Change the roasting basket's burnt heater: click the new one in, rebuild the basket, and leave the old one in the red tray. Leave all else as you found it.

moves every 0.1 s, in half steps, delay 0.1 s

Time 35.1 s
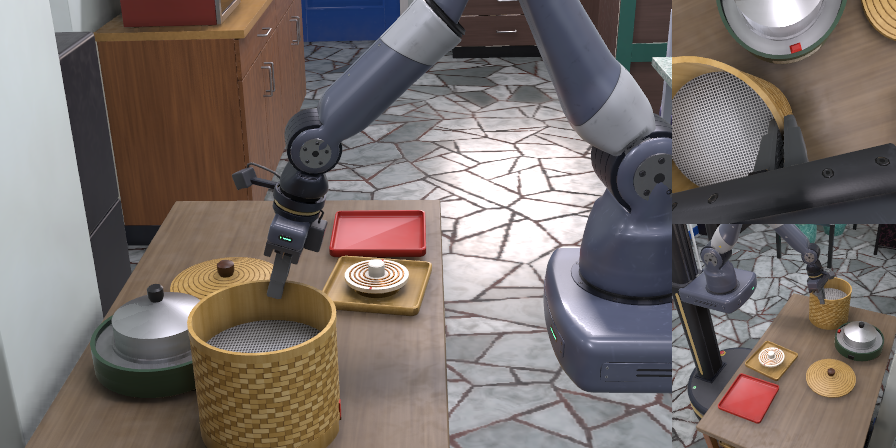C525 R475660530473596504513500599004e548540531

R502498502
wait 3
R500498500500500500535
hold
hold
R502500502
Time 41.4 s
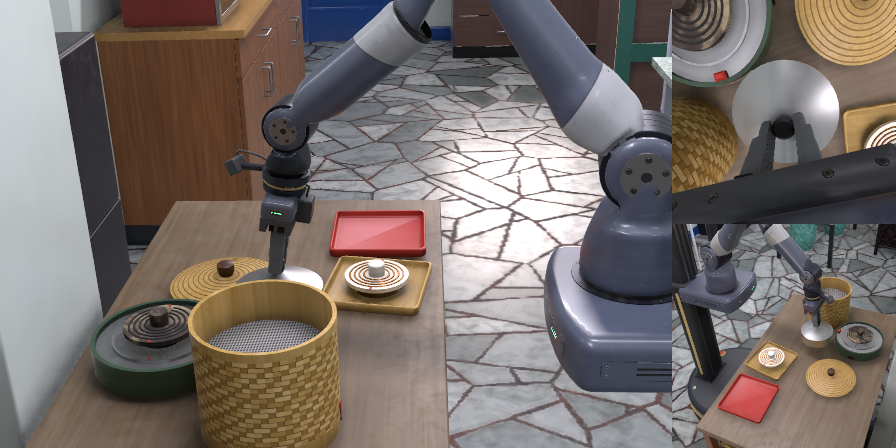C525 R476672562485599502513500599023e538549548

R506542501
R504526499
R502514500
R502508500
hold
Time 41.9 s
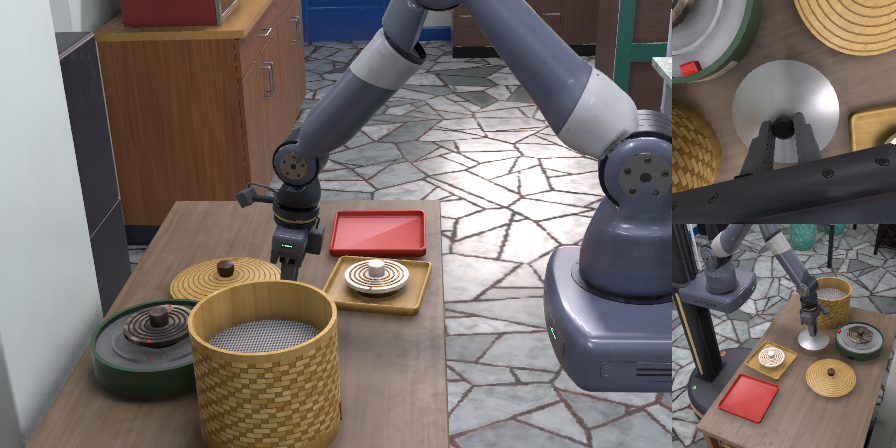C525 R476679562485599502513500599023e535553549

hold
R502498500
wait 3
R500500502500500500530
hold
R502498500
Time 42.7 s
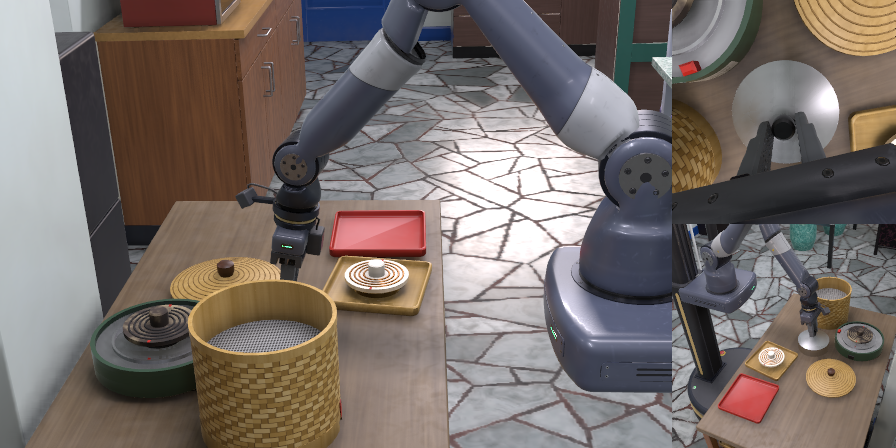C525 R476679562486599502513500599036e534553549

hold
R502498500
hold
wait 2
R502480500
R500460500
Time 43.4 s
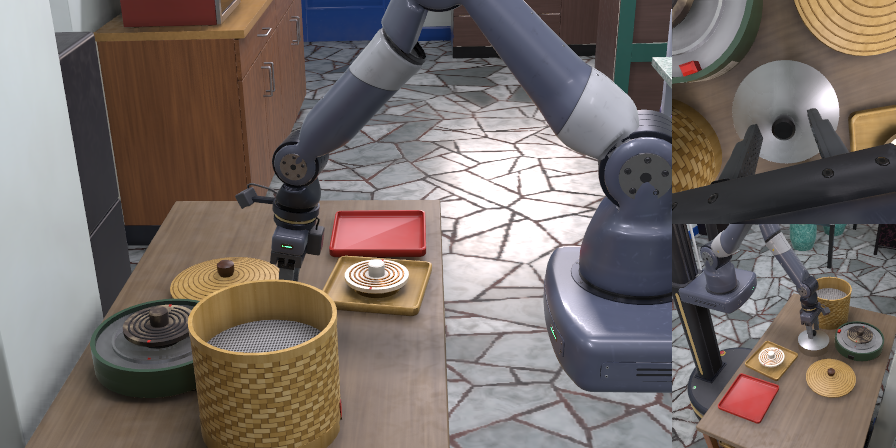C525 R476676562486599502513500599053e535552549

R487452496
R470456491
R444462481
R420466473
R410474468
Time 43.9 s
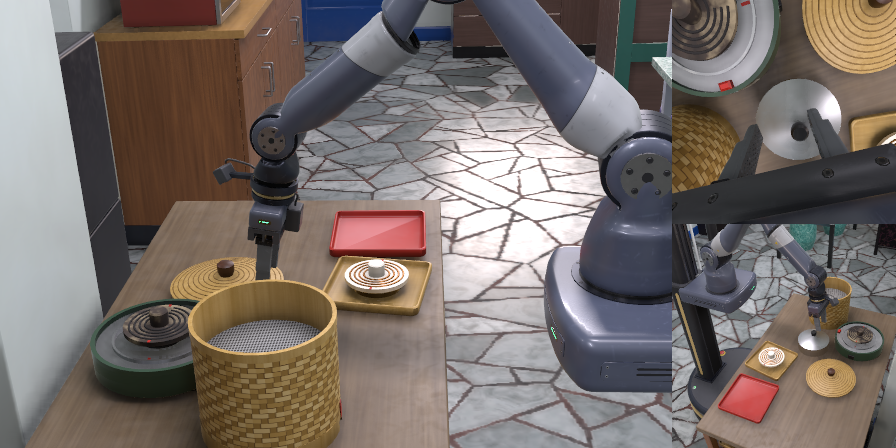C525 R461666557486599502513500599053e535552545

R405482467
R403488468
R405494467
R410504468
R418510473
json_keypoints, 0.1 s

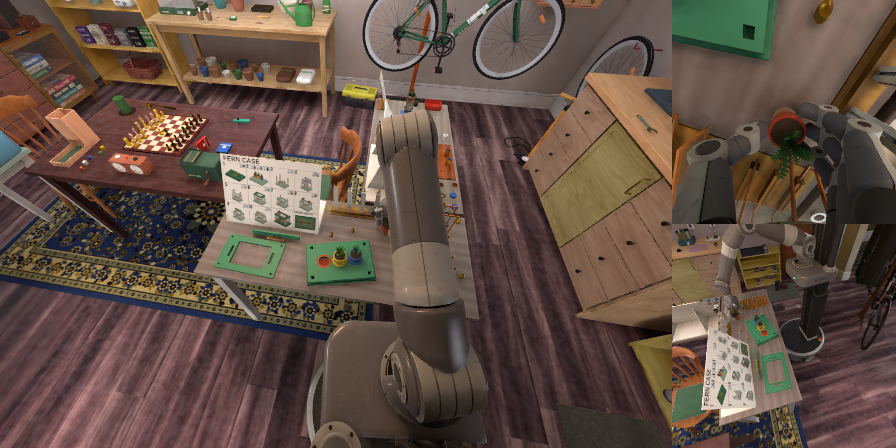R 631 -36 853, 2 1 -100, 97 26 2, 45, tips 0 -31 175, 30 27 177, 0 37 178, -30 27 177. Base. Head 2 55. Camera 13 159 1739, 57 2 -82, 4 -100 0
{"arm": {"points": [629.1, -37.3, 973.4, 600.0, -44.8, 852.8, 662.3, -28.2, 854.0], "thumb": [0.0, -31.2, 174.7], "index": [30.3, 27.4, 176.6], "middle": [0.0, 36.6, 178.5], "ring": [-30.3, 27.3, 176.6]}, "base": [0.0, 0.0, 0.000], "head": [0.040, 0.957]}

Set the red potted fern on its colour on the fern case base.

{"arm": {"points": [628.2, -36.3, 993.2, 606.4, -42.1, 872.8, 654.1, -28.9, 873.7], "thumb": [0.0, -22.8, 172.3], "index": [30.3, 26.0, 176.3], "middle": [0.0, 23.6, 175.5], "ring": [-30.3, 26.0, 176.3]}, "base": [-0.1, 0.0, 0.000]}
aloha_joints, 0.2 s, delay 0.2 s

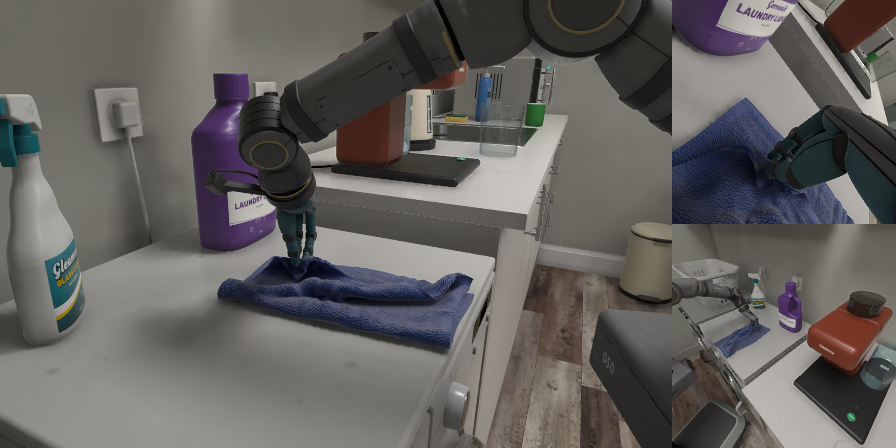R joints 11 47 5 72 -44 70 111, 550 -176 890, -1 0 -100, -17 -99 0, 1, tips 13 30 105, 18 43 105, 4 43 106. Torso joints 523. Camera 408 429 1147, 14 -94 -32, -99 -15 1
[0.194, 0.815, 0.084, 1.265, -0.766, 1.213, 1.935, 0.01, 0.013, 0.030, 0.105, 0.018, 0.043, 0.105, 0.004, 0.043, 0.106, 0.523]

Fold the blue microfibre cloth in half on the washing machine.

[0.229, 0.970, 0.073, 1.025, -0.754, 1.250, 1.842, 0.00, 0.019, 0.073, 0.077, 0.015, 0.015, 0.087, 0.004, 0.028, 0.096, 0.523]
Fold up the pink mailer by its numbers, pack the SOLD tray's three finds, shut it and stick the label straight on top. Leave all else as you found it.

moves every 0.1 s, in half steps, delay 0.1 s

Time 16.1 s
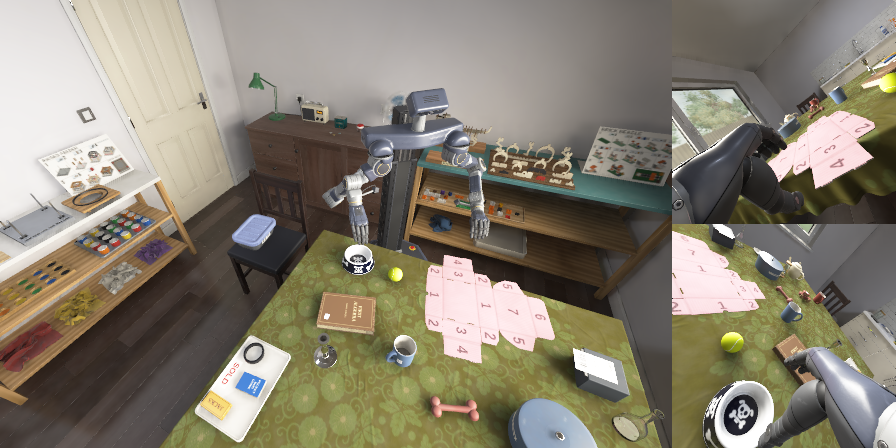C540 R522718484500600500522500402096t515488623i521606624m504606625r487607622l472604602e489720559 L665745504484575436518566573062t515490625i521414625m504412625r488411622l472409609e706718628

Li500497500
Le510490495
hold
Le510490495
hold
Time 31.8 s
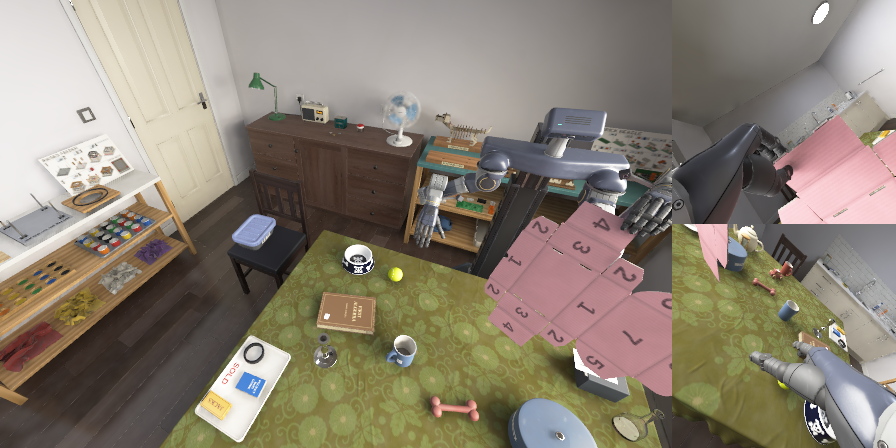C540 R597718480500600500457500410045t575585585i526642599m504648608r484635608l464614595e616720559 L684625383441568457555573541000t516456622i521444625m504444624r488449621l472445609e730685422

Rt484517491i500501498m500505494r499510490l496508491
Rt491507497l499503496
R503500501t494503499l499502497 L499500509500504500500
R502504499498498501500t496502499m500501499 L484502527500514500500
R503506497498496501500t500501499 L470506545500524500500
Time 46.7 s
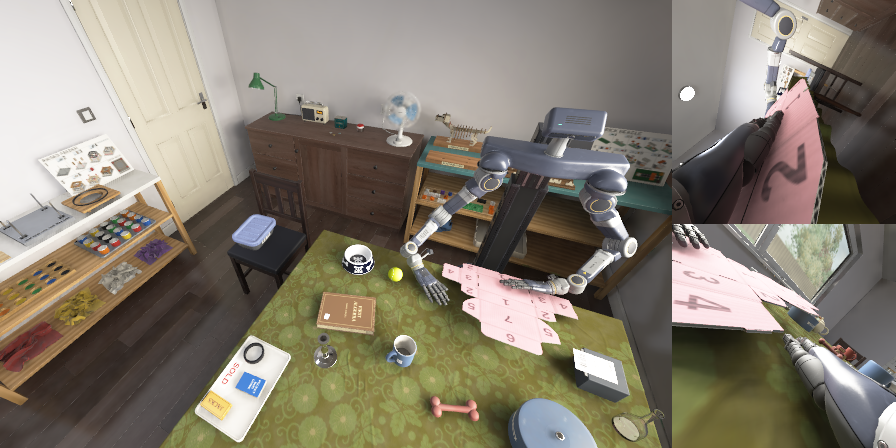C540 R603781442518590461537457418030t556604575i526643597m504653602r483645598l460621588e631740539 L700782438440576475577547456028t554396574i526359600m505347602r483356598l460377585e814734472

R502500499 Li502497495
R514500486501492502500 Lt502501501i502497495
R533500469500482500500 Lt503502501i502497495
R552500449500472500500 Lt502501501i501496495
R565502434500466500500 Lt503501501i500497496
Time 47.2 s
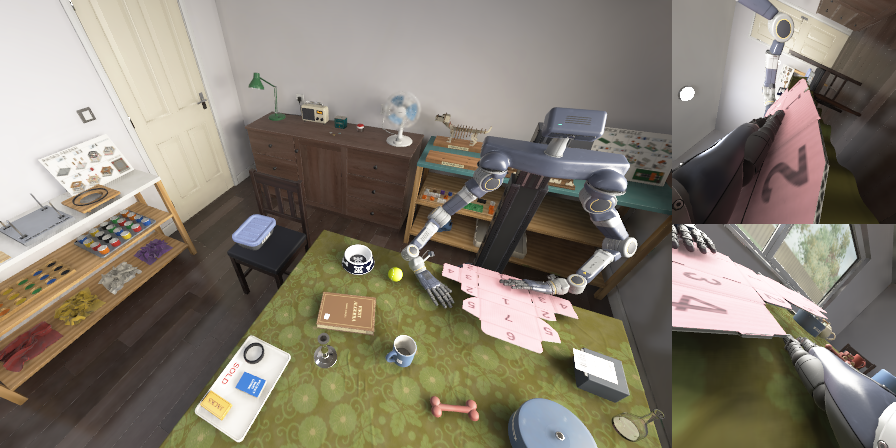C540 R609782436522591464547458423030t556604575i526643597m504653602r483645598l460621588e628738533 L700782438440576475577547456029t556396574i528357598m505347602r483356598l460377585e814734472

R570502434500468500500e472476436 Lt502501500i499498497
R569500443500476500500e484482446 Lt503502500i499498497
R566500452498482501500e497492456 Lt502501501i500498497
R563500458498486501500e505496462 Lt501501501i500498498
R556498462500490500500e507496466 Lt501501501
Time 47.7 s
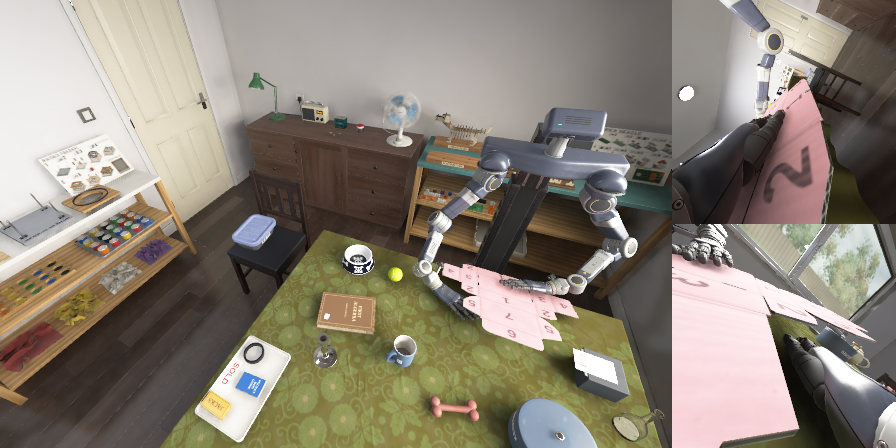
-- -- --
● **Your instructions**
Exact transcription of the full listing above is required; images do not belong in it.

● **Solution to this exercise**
Change the roasting basket's burnt heater: click the new one in, rebuild the basket, and leave the old one in the red tray. Leave all else as you found it.

moves every 0.1 s, in half steps, delay 0.1 s

Time 35.1 s
C525 R475660530473596504513500599004e548540531

R502498502
wait 3
R500498500500500500535
hold
hold
R502500502
Time 41.4 s
C525 R476672562485599502513500599023e538549548

R506542501
R504526499
R502514500
R502508500
hold
Time 41.9 s
C525 R476679562485599502513500599023e535553549

hold
R502498500
wait 3
R500500502500500500530
hold
R502498500
Time 42.7 s
C525 R476679562486599502513500599036e534553549

hold
R502498500
hold
wait 2
R502480500
R500460500
Time 43.4 s
C525 R476676562486599502513500599053e535552549

R487452496
R470456491
R444462481
R420466473
R410474468
Time 43.9 s
C525 R461666557486599502513500599053e535552545

R405482467
R403488468
R405494467
R410504468
R418510473
json_keypoints, 0.1 s

R 631 -36 853, 2 1 -100, 97 26 2, 45, tips 0 -31 175, 30 27 177, 0 37 178, -30 27 177. Base. Head 2 55. Camera 13 159 1739, 57 2 -82, 4 -100 0
{"arm": {"points": [629.1, -37.3, 973.4, 600.0, -44.8, 852.8, 662.3, -28.2, 854.0], "thumb": [0.0, -31.2, 174.7], "index": [30.3, 27.4, 176.6], "middle": [0.0, 36.6, 178.5], "ring": [-30.3, 27.3, 176.6]}, "base": [0.0, 0.0, 0.000], "head": [0.040, 0.957]}

Set the red potted fern on its colour on the fern case base.

{"arm": {"points": [628.2, -36.3, 993.2, 606.4, -42.1, 872.8, 654.1, -28.9, 873.7], "thumb": [0.0, -22.8, 172.3], "index": [30.3, 26.0, 176.3], "middle": [0.0, 23.6, 175.5], "ring": [-30.3, 26.0, 176.3]}, "base": [-0.1, 0.0, 0.000]}
aloha_joints, 0.2 s, delay 0.2 s

R joints 11 47 5 72 -44 70 111, 550 -176 890, -1 0 -100, -17 -99 0, 1, tips 13 30 105, 18 43 105, 4 43 106. Torso joints 523. Camera 408 429 1147, 14 -94 -32, -99 -15 1
[0.194, 0.815, 0.084, 1.265, -0.766, 1.213, 1.935, 0.01, 0.013, 0.030, 0.105, 0.018, 0.043, 0.105, 0.004, 0.043, 0.106, 0.523]

Fold the blue microfibre cloth in half on the washing machine.

[0.229, 0.970, 0.073, 1.025, -0.754, 1.250, 1.842, 0.00, 0.019, 0.073, 0.077, 0.015, 0.015, 0.087, 0.004, 0.028, 0.096, 0.523]
Fold up the pink mailer by its numbers, pack the SOLD tray's three finds, shut it and stick the label straight on top. Leave all else as you found it.

moves every 0.1 s, in half steps, delay 0.1 s

Time 16.1 s
C540 R522718484500600500522500402096t515488623i521606624m504606625r487607622l472604602e489720559 L665745504484575436518566573062t515490625i521414625m504412625r488411622l472409609e706718628

Li500497500
Le510490495
hold
Le510490495
hold
Time 31.8 s
C540 R597718480500600500457500410045t575585585i526642599m504648608r484635608l464614595e616720559 L684625383441568457555573541000t516456622i521444625m504444624r488449621l472445609e730685422

Rt484517491i500501498m500505494r499510490l496508491
Rt491507497l499503496
R503500501t494503499l499502497 L499500509500504500500
R502504499498498501500t496502499m500501499 L484502527500514500500
R503506497498496501500t500501499 L470506545500524500500
Time 46.7 s
C540 R603781442518590461537457418030t556604575i526643597m504653602r483645598l460621588e631740539 L700782438440576475577547456028t554396574i526359600m505347602r483356598l460377585e814734472

R502500499 Li502497495
R514500486501492502500 Lt502501501i502497495
R533500469500482500500 Lt503502501i502497495
R552500449500472500500 Lt502501501i501496495
R565502434500466500500 Lt503501501i500497496
Time 47.2 s
C540 R609782436522591464547458423030t556604575i526643597m504653602r483645598l460621588e628738533 L700782438440576475577547456029t556396574i528357598m505347602r483356598l460377585e814734472

R570502434500468500500e472476436 Lt502501500i499498497
R569500443500476500500e484482446 Lt503502500i499498497
R566500452498482501500e497492456 Lt502501501i500498497
R563500458498486501500e505496462 Lt501501501i500498498
R556498462500490500500e507496466 Lt501501501
Time 47.7 s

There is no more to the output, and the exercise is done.